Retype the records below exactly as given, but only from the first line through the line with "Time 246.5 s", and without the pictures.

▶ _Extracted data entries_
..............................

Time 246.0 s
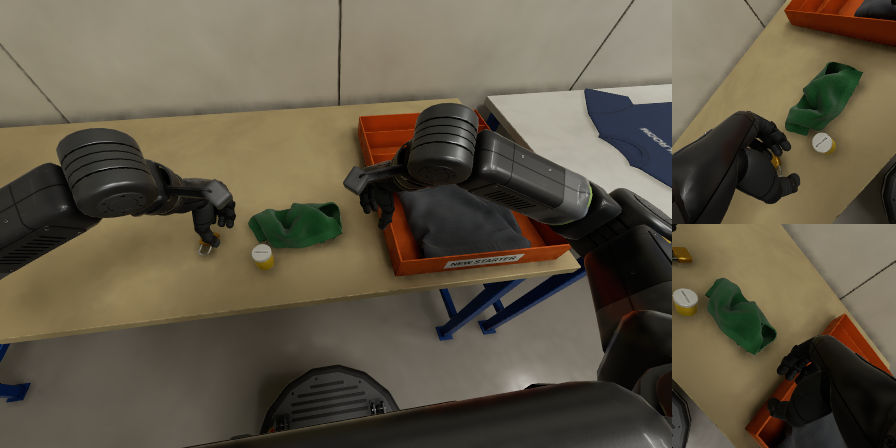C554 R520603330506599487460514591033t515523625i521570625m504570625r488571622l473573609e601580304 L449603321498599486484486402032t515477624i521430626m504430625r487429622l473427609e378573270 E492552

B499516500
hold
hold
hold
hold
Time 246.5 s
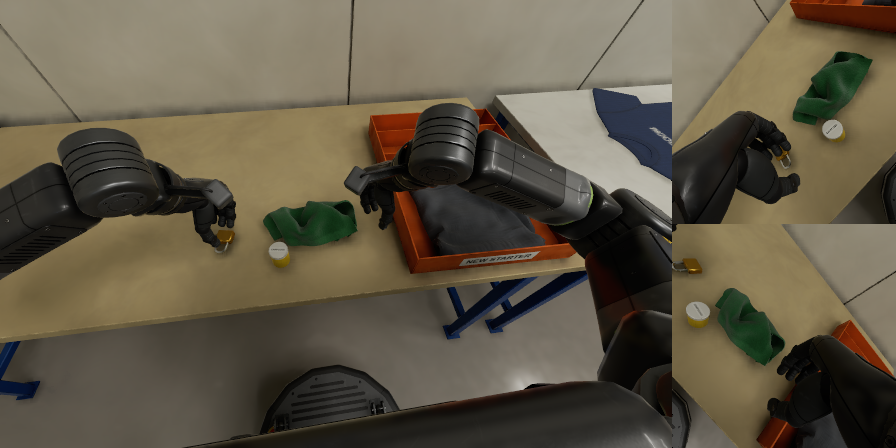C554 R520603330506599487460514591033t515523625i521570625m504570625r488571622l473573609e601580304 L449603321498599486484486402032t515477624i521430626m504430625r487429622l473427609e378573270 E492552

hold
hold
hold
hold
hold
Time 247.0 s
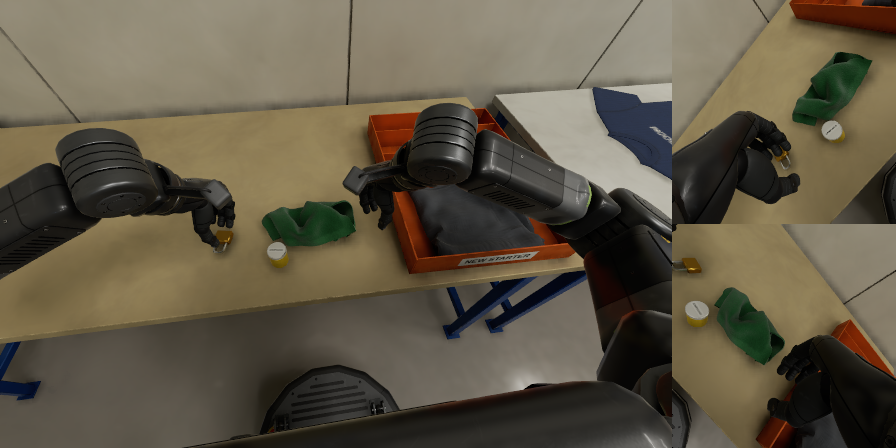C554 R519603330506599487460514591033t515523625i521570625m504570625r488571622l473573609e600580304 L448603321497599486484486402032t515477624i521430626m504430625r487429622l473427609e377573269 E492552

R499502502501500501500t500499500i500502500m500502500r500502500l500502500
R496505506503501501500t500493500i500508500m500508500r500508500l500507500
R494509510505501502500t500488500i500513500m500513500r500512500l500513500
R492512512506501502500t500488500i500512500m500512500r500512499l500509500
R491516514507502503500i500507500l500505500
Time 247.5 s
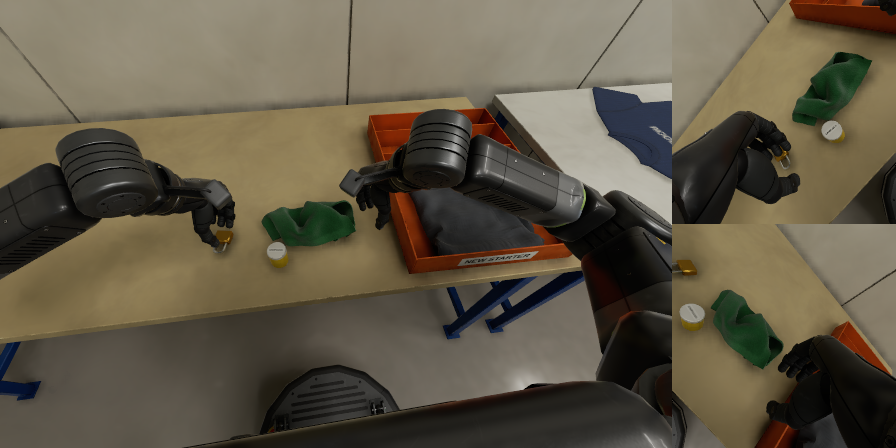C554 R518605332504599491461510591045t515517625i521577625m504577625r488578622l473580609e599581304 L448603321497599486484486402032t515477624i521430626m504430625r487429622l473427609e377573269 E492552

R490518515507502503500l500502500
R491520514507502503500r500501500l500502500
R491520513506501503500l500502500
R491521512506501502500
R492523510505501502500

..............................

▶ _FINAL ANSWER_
Time 246.0 s
C554 R520603330506599487460514591033t515523625i521570625m504570625r488571622l473573609e601580304 L449603321498599486484486402032t515477624i521430626m504430625r487429622l473427609e378573270 E492552

B499516500
hold
hold
hold
hold
Time 246.5 s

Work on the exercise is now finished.